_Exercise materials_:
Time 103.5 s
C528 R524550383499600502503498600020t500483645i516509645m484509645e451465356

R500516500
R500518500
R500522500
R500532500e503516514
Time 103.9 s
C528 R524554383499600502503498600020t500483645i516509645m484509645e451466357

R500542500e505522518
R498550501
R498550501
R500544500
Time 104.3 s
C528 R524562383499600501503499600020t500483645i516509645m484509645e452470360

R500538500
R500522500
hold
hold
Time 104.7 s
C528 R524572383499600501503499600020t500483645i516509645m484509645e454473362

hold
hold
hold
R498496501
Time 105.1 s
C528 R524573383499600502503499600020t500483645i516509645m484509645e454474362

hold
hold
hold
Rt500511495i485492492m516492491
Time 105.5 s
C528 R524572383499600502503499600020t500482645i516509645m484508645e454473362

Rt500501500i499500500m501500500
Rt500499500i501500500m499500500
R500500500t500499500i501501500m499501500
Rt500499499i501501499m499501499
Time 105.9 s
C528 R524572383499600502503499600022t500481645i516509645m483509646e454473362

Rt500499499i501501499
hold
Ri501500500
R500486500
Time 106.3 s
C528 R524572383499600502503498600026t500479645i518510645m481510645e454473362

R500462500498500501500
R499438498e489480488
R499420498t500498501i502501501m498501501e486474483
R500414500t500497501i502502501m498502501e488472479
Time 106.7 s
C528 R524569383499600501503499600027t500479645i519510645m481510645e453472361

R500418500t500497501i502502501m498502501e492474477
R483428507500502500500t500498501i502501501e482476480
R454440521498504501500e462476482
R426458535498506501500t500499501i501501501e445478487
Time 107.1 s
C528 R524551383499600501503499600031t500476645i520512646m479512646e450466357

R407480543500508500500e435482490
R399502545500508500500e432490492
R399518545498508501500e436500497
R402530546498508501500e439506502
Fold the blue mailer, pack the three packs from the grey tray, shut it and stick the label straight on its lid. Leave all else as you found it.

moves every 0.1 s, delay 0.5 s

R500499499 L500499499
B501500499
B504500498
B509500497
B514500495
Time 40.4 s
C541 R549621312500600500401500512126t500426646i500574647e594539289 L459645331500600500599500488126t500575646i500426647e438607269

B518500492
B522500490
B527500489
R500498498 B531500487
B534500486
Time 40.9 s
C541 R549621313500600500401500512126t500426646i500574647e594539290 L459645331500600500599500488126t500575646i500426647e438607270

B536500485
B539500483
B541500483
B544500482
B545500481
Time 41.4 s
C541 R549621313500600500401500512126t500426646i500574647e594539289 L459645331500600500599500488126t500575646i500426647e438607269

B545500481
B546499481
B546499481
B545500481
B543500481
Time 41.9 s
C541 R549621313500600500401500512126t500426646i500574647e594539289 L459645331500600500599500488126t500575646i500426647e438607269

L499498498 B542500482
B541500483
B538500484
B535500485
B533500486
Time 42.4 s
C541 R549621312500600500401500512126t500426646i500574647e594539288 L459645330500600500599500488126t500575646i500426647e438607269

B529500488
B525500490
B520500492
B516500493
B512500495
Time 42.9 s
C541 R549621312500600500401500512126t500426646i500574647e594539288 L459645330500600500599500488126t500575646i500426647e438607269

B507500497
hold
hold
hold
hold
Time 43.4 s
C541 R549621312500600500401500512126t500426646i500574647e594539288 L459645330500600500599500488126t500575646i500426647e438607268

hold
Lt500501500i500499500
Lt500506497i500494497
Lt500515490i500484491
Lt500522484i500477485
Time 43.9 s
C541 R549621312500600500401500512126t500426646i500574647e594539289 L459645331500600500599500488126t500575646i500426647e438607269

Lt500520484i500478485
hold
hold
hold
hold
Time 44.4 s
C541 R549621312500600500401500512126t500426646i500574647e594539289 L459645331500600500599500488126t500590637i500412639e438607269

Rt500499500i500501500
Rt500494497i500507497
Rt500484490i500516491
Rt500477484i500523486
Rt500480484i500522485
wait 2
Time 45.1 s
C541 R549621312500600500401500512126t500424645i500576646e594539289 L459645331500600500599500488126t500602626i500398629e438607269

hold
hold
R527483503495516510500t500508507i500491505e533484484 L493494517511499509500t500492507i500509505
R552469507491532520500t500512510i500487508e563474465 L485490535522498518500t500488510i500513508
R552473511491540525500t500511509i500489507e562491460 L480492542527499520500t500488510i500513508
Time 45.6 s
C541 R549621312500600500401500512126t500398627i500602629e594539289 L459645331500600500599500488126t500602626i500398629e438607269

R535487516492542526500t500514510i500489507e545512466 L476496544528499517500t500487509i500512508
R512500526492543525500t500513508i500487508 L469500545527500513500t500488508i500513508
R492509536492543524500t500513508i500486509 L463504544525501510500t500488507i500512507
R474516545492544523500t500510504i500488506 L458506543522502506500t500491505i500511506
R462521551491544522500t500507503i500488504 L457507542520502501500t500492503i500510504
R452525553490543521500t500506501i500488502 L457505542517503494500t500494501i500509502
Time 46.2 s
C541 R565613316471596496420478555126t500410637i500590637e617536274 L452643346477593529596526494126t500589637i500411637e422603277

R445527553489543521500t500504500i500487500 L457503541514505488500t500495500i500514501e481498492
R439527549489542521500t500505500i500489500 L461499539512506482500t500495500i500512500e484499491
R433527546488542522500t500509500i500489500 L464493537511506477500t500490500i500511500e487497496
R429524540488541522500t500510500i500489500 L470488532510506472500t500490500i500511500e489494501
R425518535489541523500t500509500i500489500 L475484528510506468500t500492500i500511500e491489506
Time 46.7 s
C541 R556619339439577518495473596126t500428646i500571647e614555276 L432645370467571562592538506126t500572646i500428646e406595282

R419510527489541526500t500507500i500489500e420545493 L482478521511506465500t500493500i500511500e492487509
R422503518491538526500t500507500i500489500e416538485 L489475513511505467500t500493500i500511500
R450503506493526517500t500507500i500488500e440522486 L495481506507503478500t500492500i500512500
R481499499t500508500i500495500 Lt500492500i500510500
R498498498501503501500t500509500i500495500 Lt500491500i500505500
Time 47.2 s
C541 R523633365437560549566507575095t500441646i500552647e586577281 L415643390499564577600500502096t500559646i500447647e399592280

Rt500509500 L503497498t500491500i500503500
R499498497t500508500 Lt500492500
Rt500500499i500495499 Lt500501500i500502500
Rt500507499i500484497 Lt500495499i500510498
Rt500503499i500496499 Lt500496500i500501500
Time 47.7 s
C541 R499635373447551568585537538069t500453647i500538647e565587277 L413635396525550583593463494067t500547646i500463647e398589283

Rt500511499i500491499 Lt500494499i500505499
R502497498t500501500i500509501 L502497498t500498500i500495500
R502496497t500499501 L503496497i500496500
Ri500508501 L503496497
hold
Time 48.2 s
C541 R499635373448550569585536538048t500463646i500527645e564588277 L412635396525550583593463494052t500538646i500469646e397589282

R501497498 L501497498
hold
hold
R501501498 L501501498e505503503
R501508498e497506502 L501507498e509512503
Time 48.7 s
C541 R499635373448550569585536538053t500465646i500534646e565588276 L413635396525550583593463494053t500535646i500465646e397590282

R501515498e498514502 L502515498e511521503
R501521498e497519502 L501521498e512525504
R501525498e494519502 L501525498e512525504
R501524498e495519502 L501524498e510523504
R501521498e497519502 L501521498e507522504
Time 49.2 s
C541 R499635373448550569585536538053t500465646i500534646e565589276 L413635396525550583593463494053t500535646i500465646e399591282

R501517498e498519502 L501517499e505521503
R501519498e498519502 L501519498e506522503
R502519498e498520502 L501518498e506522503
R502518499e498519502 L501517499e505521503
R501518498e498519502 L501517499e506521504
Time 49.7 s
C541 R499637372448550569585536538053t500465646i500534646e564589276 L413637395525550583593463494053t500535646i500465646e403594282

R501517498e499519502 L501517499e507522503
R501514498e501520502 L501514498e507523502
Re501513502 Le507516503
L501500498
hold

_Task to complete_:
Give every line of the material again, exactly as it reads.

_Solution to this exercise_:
Time 103.5 s
C528 R524550383499600502503498600020t500483645i516509645m484509645e451465356

R500516500
R500518500
R500522500
R500532500e503516514
Time 103.9 s
C528 R524554383499600502503498600020t500483645i516509645m484509645e451466357

R500542500e505522518
R498550501
R498550501
R500544500
Time 104.3 s
C528 R524562383499600501503499600020t500483645i516509645m484509645e452470360

R500538500
R500522500
hold
hold
Time 104.7 s
C528 R524572383499600501503499600020t500483645i516509645m484509645e454473362

hold
hold
hold
R498496501
Time 105.1 s
C528 R524573383499600502503499600020t500483645i516509645m484509645e454474362

hold
hold
hold
Rt500511495i485492492m516492491
Time 105.5 s
C528 R524572383499600502503499600020t500482645i516509645m484508645e454473362

Rt500501500i499500500m501500500
Rt500499500i501500500m499500500
R500500500t500499500i501501500m499501500
Rt500499499i501501499m499501499
Time 105.9 s
C528 R524572383499600502503499600022t500481645i516509645m483509646e454473362

Rt500499499i501501499
hold
Ri501500500
R500486500
Time 106.3 s
C528 R524572383499600502503498600026t500479645i518510645m481510645e454473362

R500462500498500501500
R499438498e489480488
R499420498t500498501i502501501m498501501e486474483
R500414500t500497501i502502501m498502501e488472479
Time 106.7 s
C528 R524569383499600501503499600027t500479645i519510645m481510645e453472361

R500418500t500497501i502502501m498502501e492474477
R483428507500502500500t500498501i502501501e482476480
R454440521498504501500e462476482
R426458535498506501500t500499501i501501501e445478487
Time 107.1 s
C528 R524551383499600501503499600031t500476645i520512646m479512646e450466357

R407480543500508500500e435482490
R399502545500508500500e432490492
R399518545498508501500e436500497
R402530546498508501500e439506502
Fold the blue mailer, pack the three packs from the grey tray, shut it and stick the label straight on its lid. Leave all else as you found it.

moves every 0.1 s, delay 0.5 s

R500499499 L500499499
B501500499
B504500498
B509500497
B514500495
Time 40.4 s
C541 R549621312500600500401500512126t500426646i500574647e594539289 L459645331500600500599500488126t500575646i500426647e438607269

B518500492
B522500490
B527500489
R500498498 B531500487
B534500486
Time 40.9 s
C541 R549621313500600500401500512126t500426646i500574647e594539290 L459645331500600500599500488126t500575646i500426647e438607270

B536500485
B539500483
B541500483
B544500482
B545500481
Time 41.4 s
C541 R549621313500600500401500512126t500426646i500574647e594539289 L459645331500600500599500488126t500575646i500426647e438607269

B545500481
B546499481
B546499481
B545500481
B543500481
Time 41.9 s
C541 R549621313500600500401500512126t500426646i500574647e594539289 L459645331500600500599500488126t500575646i500426647e438607269

L499498498 B542500482
B541500483
B538500484
B535500485
B533500486
Time 42.4 s
C541 R549621312500600500401500512126t500426646i500574647e594539288 L459645330500600500599500488126t500575646i500426647e438607269

B529500488
B525500490
B520500492
B516500493
B512500495
Time 42.9 s
C541 R549621312500600500401500512126t500426646i500574647e594539288 L459645330500600500599500488126t500575646i500426647e438607269

B507500497
hold
hold
hold
hold
Time 43.4 s
C541 R549621312500600500401500512126t500426646i500574647e594539288 L459645330500600500599500488126t500575646i500426647e438607268

hold
Lt500501500i500499500
Lt500506497i500494497
Lt500515490i500484491
Lt500522484i500477485
Time 43.9 s
C541 R549621312500600500401500512126t500426646i500574647e594539289 L459645331500600500599500488126t500575646i500426647e438607269

Lt500520484i500478485
hold
hold
hold
hold
Time 44.4 s
C541 R549621312500600500401500512126t500426646i500574647e594539289 L459645331500600500599500488126t500590637i500412639e438607269

Rt500499500i500501500
Rt500494497i500507497
Rt500484490i500516491
Rt500477484i500523486
Rt500480484i500522485
wait 2
Time 45.1 s
C541 R549621312500600500401500512126t500424645i500576646e594539289 L459645331500600500599500488126t500602626i500398629e438607269

hold
hold
R527483503495516510500t500508507i500491505e533484484 L493494517511499509500t500492507i500509505
R552469507491532520500t500512510i500487508e563474465 L485490535522498518500t500488510i500513508
R552473511491540525500t500511509i500489507e562491460 L480492542527499520500t500488510i500513508
Time 45.6 s
C541 R549621312500600500401500512126t500398627i500602629e594539289 L459645331500600500599500488126t500602626i500398629e438607269

R535487516492542526500t500514510i500489507e545512466 L476496544528499517500t500487509i500512508
R512500526492543525500t500513508i500487508 L469500545527500513500t500488508i500513508
R492509536492543524500t500513508i500486509 L463504544525501510500t500488507i500512507
R474516545492544523500t500510504i500488506 L458506543522502506500t500491505i500511506
R462521551491544522500t500507503i500488504 L457507542520502501500t500492503i500510504
R452525553490543521500t500506501i500488502 L457505542517503494500t500494501i500509502
Time 46.2 s
C541 R565613316471596496420478555126t500410637i500590637e617536274 L452643346477593529596526494126t500589637i500411637e422603277

R445527553489543521500t500504500i500487500 L457503541514505488500t500495500i500514501e481498492
R439527549489542521500t500505500i500489500 L461499539512506482500t500495500i500512500e484499491
R433527546488542522500t500509500i500489500 L464493537511506477500t500490500i500511500e487497496
R429524540488541522500t500510500i500489500 L470488532510506472500t500490500i500511500e489494501
R425518535489541523500t500509500i500489500 L475484528510506468500t500492500i500511500e491489506
Time 46.7 s
C541 R556619339439577518495473596126t500428646i500571647e614555276 L432645370467571562592538506126t500572646i500428646e406595282

R419510527489541526500t500507500i500489500e420545493 L482478521511506465500t500493500i500511500e492487509
R422503518491538526500t500507500i500489500e416538485 L489475513511505467500t500493500i500511500
R450503506493526517500t500507500i500488500e440522486 L495481506507503478500t500492500i500512500
R481499499t500508500i500495500 Lt500492500i500510500
R498498498501503501500t500509500i500495500 Lt500491500i500505500
Time 47.2 s
C541 R523633365437560549566507575095t500441646i500552647e586577281 L415643390499564577600500502096t500559646i500447647e399592280

Rt500509500 L503497498t500491500i500503500
R499498497t500508500 Lt500492500
Rt500500499i500495499 Lt500501500i500502500
Rt500507499i500484497 Lt500495499i500510498
Rt500503499i500496499 Lt500496500i500501500
Time 47.7 s
C541 R499635373447551568585537538069t500453647i500538647e565587277 L413635396525550583593463494067t500547646i500463647e398589283

Rt500511499i500491499 Lt500494499i500505499
R502497498t500501500i500509501 L502497498t500498500i500495500
R502496497t500499501 L503496497i500496500
Ri500508501 L503496497
hold
Time 48.2 s
C541 R499635373448550569585536538048t500463646i500527645e564588277 L412635396525550583593463494052t500538646i500469646e397589282

R501497498 L501497498
hold
hold
R501501498 L501501498e505503503
R501508498e497506502 L501507498e509512503
Time 48.7 s
C541 R499635373448550569585536538053t500465646i500534646e565588276 L413635396525550583593463494053t500535646i500465646e397590282

R501515498e498514502 L502515498e511521503
R501521498e497519502 L501521498e512525504
R501525498e494519502 L501525498e512525504
R501524498e495519502 L501524498e510523504
R501521498e497519502 L501521498e507522504
Time 49.2 s
C541 R499635373448550569585536538053t500465646i500534646e565589276 L413635396525550583593463494053t500535646i500465646e399591282

R501517498e498519502 L501517499e505521503
R501519498e498519502 L501519498e506522503
R502519498e498520502 L501518498e506522503
R502518499e498519502 L501517499e505521503
R501518498e498519502 L501517499e506521504
Time 49.7 s
C541 R499637372448550569585536538053t500465646i500534646e564589276 L413637395525550583593463494053t500535646i500465646e403594282

R501517498e499519502 L501517499e507522503
R501514498e501520502 L501514498e507523502
Re501513502 Le507516503
L501500498
hold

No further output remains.